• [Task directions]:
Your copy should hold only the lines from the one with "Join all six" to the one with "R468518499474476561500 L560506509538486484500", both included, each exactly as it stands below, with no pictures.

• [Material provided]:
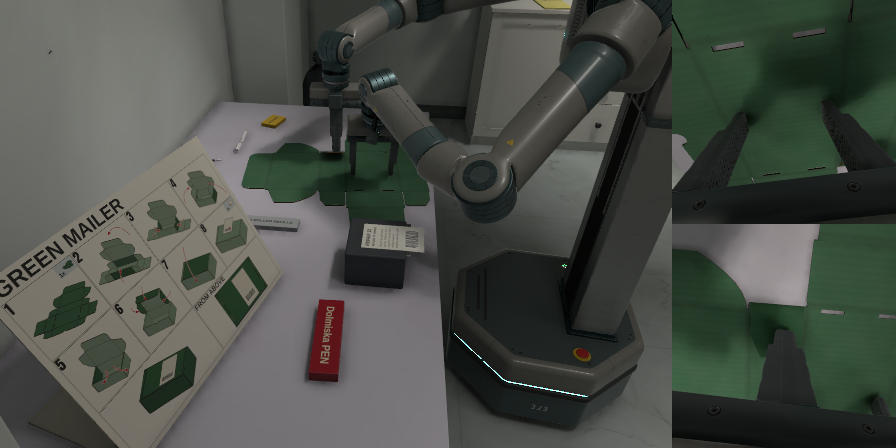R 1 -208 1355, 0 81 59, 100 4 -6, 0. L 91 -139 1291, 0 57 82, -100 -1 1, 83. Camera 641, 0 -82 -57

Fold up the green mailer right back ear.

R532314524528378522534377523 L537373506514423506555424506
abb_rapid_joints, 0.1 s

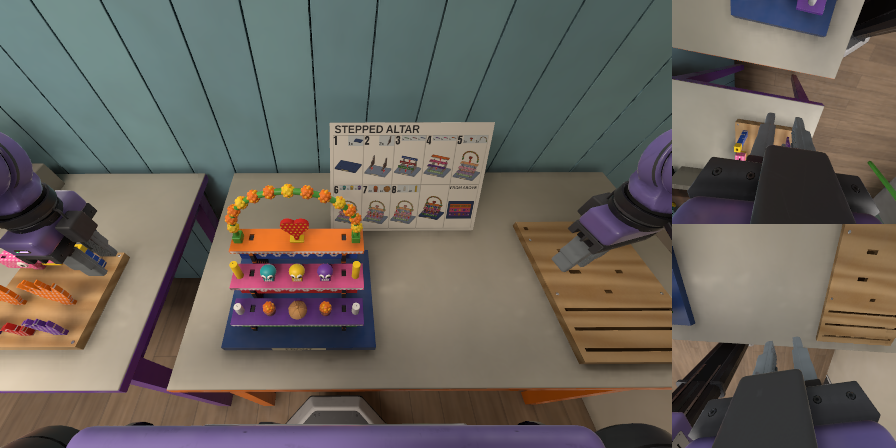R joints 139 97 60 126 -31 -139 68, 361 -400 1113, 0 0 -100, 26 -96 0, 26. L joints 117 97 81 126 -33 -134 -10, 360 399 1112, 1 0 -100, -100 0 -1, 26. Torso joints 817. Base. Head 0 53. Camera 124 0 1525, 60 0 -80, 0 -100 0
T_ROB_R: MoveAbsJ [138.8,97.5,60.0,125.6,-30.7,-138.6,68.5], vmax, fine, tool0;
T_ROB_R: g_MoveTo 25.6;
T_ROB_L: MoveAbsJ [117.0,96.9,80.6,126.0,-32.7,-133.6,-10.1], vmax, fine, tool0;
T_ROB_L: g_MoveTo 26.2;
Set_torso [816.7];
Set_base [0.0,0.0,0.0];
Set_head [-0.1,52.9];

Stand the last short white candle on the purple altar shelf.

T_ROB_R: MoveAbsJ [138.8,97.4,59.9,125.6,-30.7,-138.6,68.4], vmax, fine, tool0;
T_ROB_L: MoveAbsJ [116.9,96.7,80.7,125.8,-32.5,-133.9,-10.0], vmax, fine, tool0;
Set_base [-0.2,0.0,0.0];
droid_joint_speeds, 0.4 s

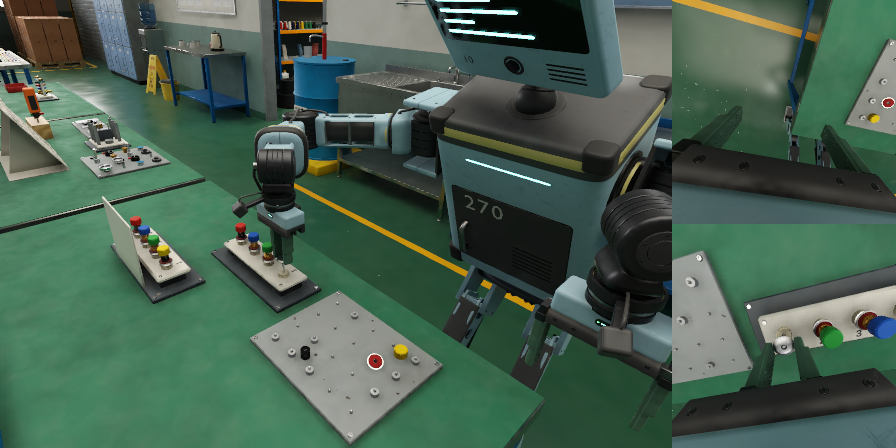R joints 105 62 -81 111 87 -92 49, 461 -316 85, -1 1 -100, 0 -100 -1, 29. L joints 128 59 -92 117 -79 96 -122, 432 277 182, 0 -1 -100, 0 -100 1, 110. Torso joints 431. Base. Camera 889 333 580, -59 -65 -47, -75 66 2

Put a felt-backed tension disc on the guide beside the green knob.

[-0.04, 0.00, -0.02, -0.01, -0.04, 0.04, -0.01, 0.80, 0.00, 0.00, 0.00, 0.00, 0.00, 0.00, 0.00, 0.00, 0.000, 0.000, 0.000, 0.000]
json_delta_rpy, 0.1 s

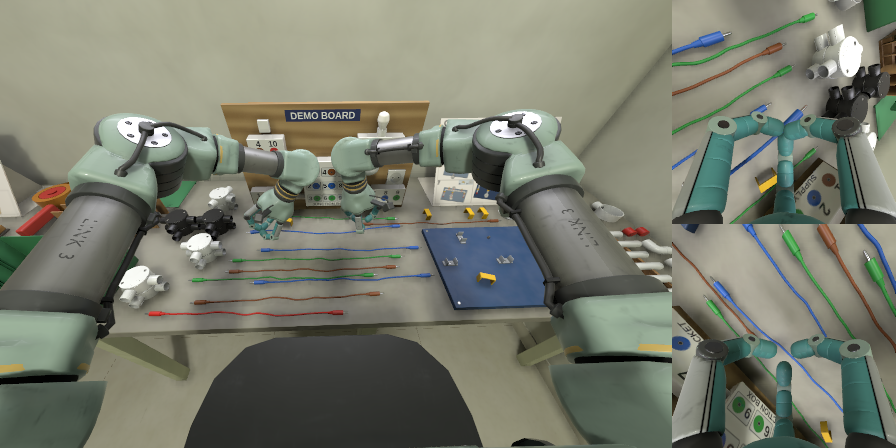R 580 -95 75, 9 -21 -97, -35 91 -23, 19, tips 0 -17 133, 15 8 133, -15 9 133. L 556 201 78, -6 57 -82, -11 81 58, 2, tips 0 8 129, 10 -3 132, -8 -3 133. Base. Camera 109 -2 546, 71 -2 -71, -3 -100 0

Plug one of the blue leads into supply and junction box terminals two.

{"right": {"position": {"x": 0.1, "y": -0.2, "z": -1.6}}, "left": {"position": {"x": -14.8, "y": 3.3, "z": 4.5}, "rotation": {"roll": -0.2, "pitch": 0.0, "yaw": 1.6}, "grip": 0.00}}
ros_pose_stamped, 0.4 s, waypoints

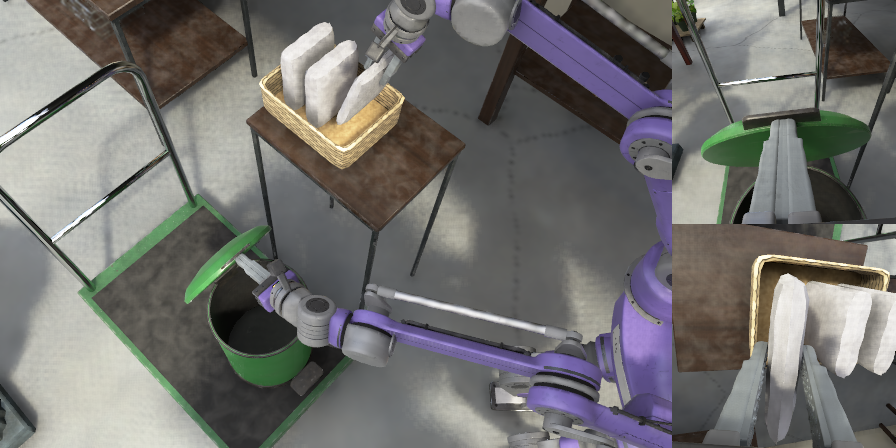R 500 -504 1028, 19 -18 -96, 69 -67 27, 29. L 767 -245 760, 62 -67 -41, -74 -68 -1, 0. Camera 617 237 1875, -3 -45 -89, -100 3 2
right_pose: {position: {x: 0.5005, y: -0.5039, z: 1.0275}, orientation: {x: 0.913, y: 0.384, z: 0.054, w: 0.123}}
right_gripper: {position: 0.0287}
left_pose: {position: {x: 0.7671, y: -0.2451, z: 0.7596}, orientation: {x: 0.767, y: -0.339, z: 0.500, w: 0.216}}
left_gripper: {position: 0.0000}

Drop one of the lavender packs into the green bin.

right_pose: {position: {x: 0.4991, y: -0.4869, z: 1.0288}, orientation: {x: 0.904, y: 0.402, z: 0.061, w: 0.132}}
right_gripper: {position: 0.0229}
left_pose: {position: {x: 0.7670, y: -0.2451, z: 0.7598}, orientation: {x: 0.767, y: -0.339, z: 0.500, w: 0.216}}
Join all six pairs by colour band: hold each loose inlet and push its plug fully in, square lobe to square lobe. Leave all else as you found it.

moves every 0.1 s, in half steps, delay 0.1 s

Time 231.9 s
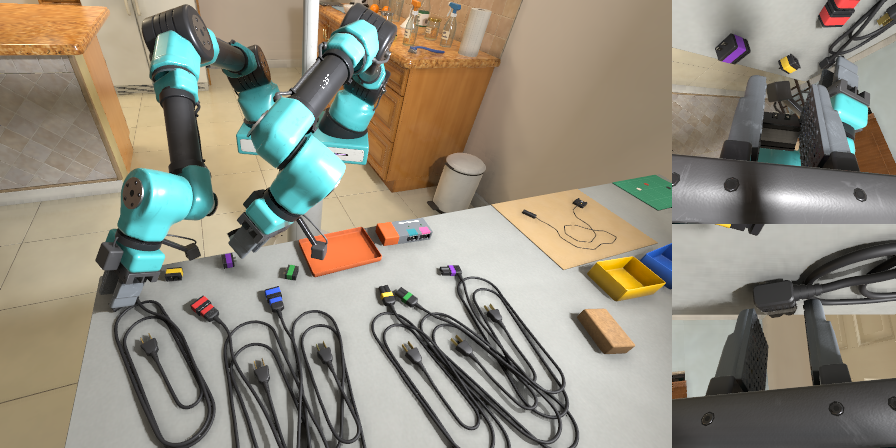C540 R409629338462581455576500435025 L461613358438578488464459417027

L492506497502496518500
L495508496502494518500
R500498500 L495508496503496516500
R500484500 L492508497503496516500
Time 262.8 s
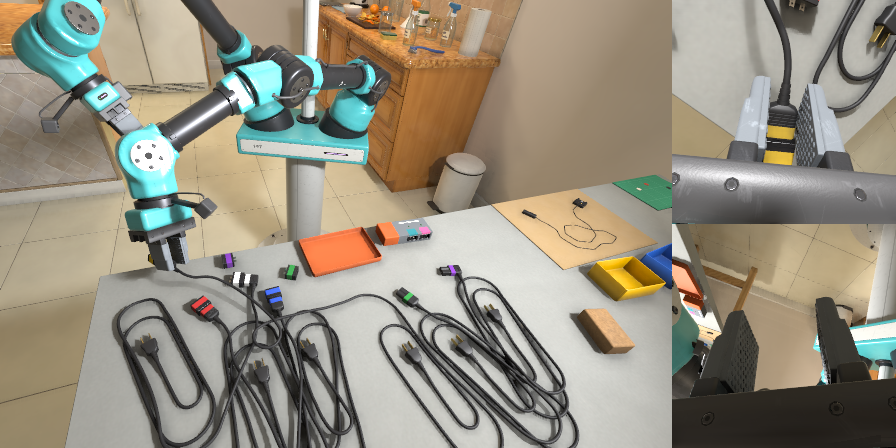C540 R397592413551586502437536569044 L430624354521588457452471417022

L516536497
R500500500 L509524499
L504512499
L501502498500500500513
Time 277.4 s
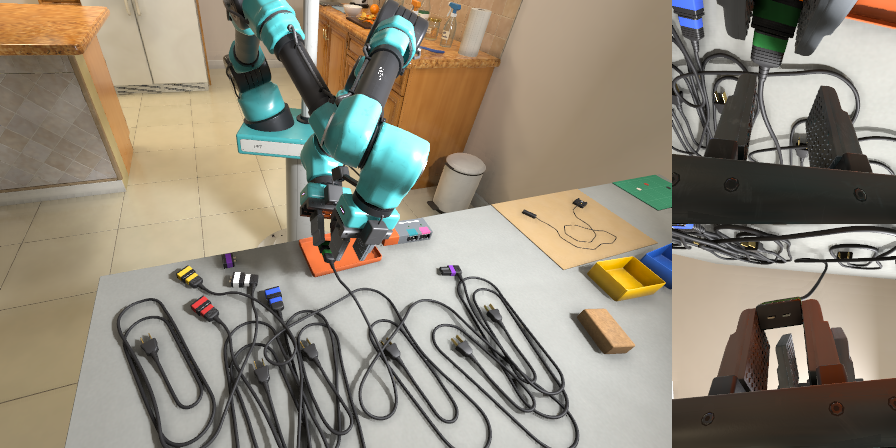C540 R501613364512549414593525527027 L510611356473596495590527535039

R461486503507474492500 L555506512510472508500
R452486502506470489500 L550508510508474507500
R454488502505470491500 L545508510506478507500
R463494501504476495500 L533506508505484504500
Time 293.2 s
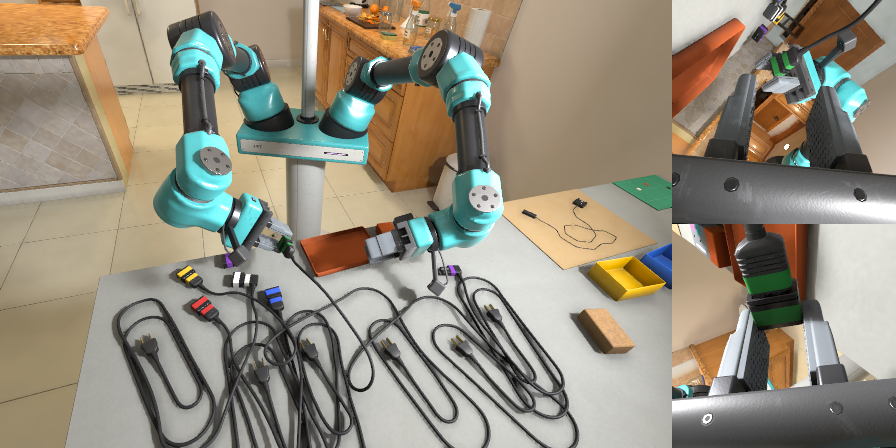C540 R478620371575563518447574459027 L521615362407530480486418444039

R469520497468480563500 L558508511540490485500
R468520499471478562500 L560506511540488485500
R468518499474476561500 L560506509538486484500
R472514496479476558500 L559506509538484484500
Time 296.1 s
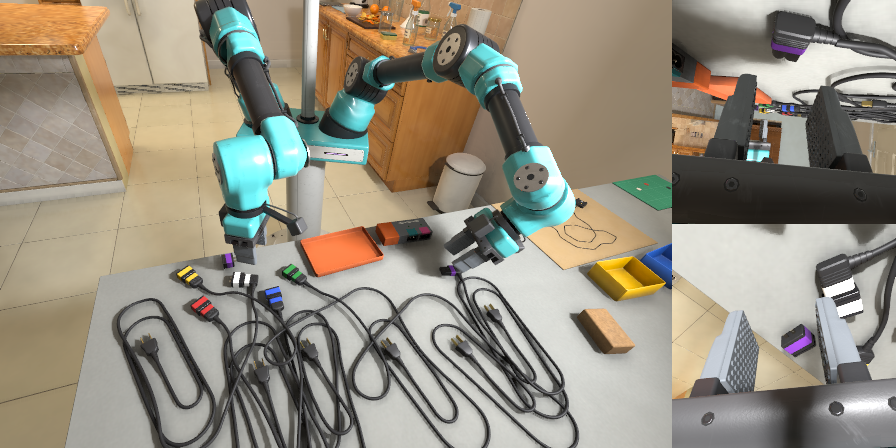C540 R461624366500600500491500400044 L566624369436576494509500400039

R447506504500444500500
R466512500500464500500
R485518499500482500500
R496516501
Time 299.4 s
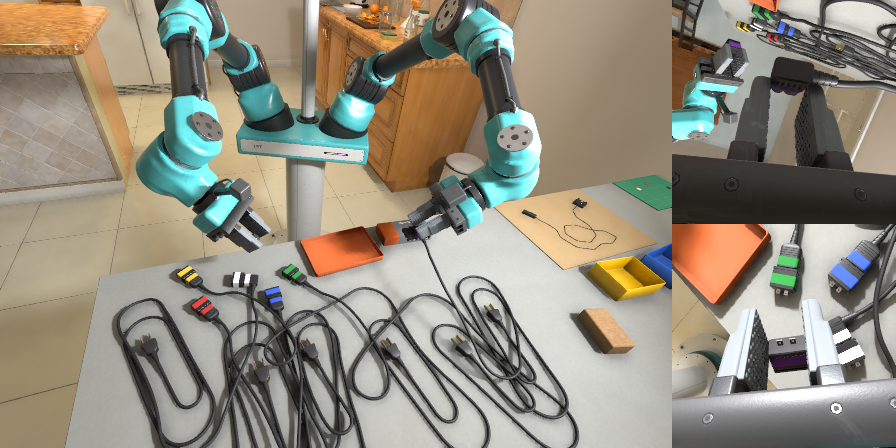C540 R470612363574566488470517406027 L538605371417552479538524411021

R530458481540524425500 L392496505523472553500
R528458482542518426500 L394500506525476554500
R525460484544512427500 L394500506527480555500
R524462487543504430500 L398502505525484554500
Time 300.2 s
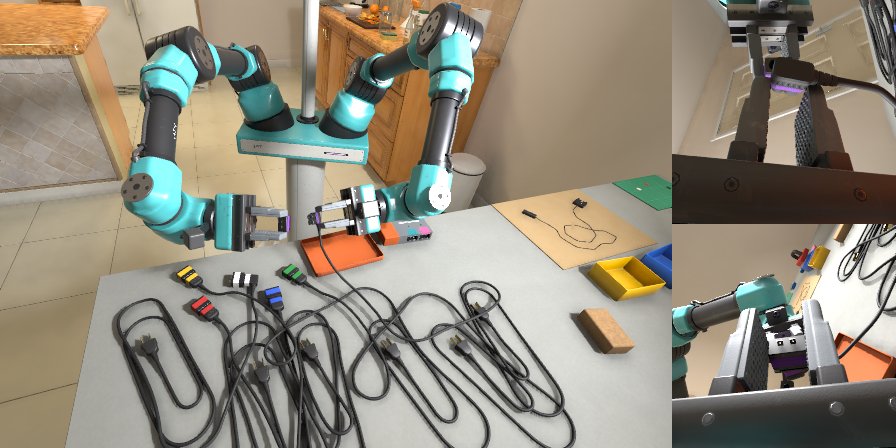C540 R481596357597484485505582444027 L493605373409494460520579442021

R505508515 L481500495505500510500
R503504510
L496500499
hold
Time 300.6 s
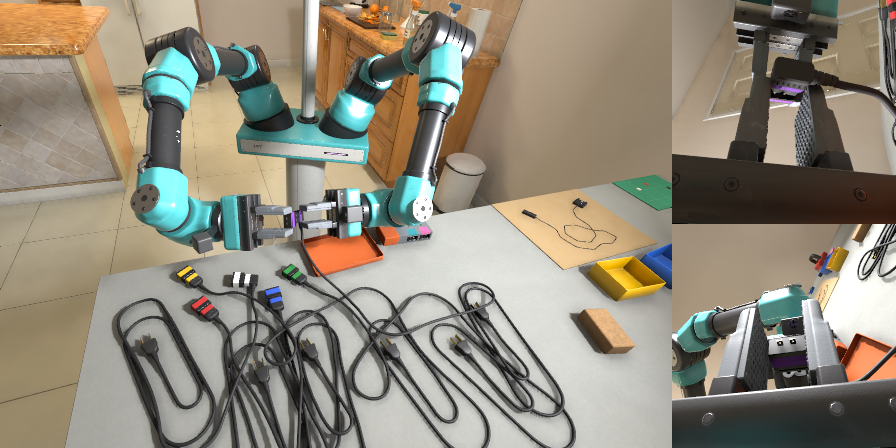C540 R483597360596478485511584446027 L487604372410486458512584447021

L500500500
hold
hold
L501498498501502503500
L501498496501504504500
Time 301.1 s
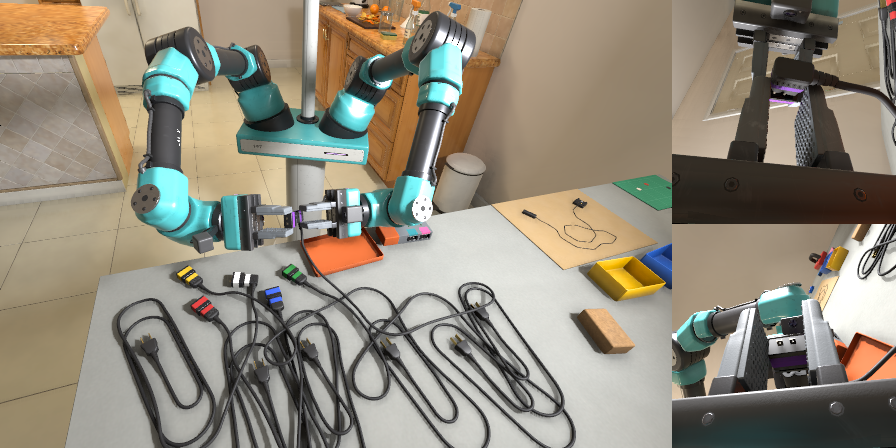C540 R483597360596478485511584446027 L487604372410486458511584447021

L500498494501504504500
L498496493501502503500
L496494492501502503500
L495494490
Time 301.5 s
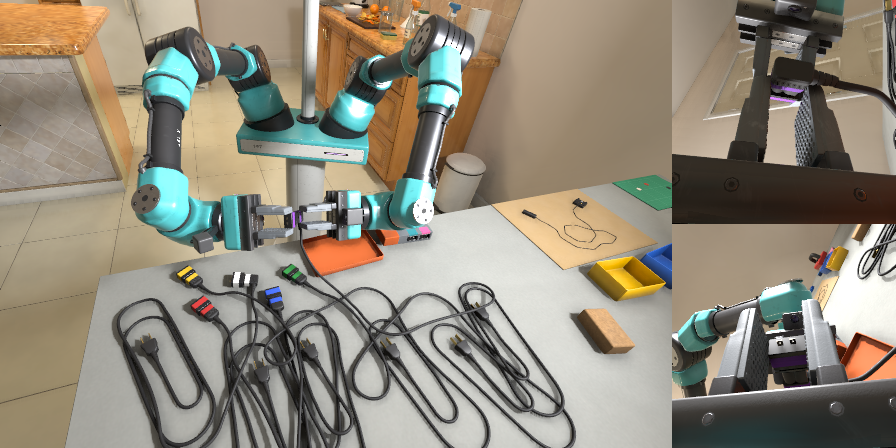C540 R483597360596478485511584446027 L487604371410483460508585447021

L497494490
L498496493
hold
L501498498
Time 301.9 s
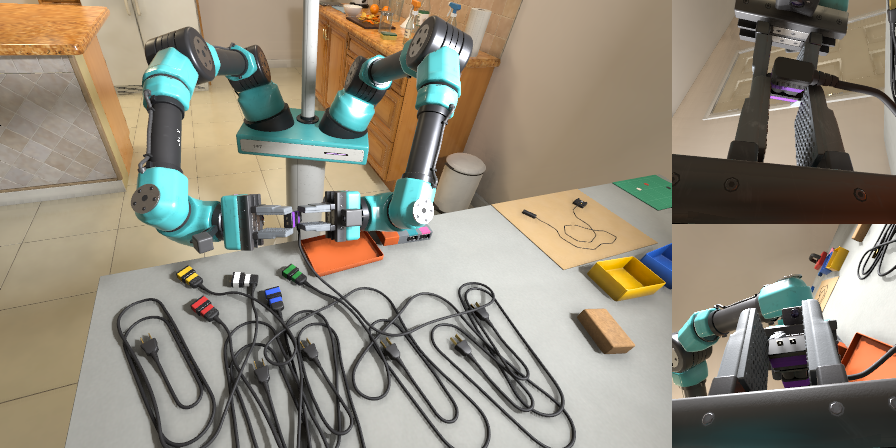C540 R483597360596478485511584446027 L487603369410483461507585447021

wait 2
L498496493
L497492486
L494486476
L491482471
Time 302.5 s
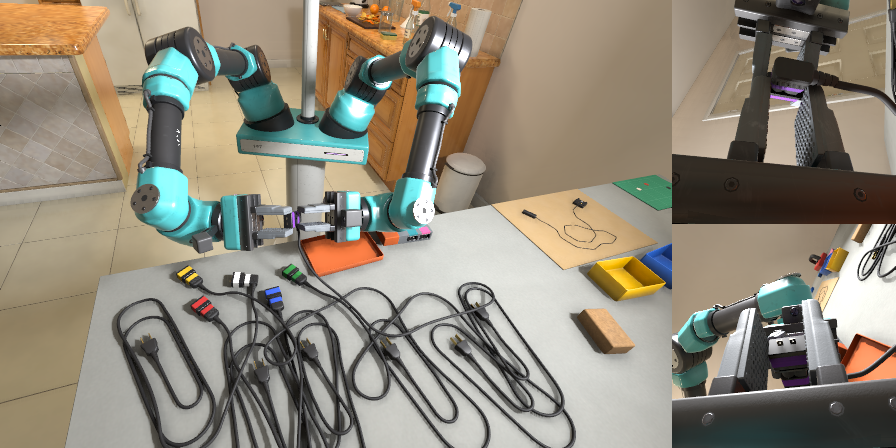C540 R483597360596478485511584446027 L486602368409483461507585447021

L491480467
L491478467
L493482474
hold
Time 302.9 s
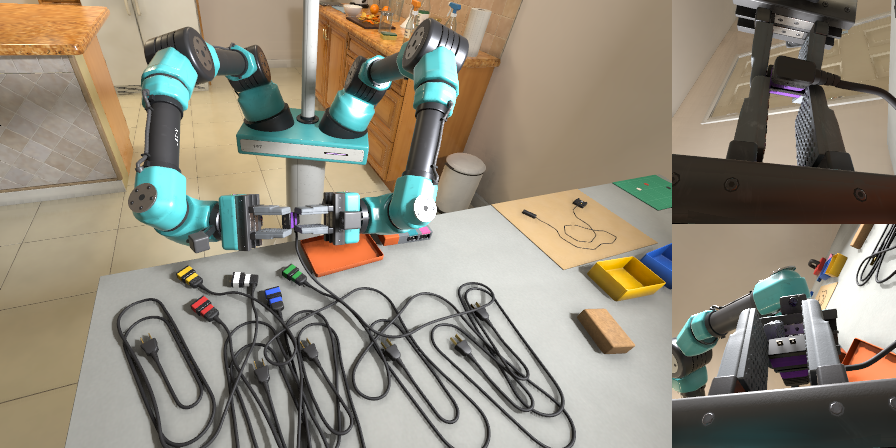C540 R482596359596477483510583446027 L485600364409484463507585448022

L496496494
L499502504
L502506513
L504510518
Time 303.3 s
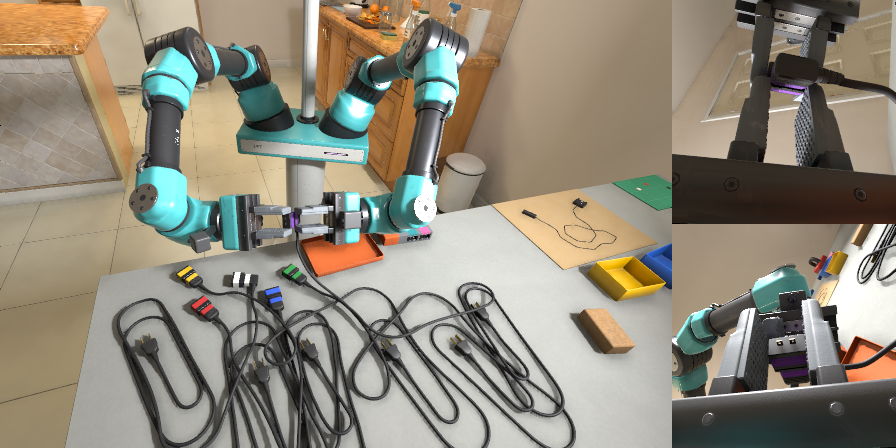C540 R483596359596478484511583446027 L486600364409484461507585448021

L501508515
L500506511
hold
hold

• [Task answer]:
Join all six pairs by colour band: hold each loose inlet and push its plug fully in, square lobe to square lobe. Leave all else as you found it.

moves every 0.1 s, in half steps, delay 0.1 s

Time 231.9 s
C540 R409629338462581455576500435025 L461613358438578488464459417027

L492506497502496518500
L495508496502494518500
R500498500 L495508496503496516500
R500484500 L492508497503496516500
Time 262.8 s
C540 R397592413551586502437536569044 L430624354521588457452471417022

L516536497
R500500500 L509524499
L504512499
L501502498500500500513
Time 277.4 s
C540 R501613364512549414593525527027 L510611356473596495590527535039

R461486503507474492500 L555506512510472508500
R452486502506470489500 L550508510508474507500
R454488502505470491500 L545508510506478507500
R463494501504476495500 L533506508505484504500
Time 293.2 s
C540 R478620371575563518447574459027 L521615362407530480486418444039

R469520497468480563500 L558508511540490485500
R468520499471478562500 L560506511540488485500
R468518499474476561500 L560506509538486484500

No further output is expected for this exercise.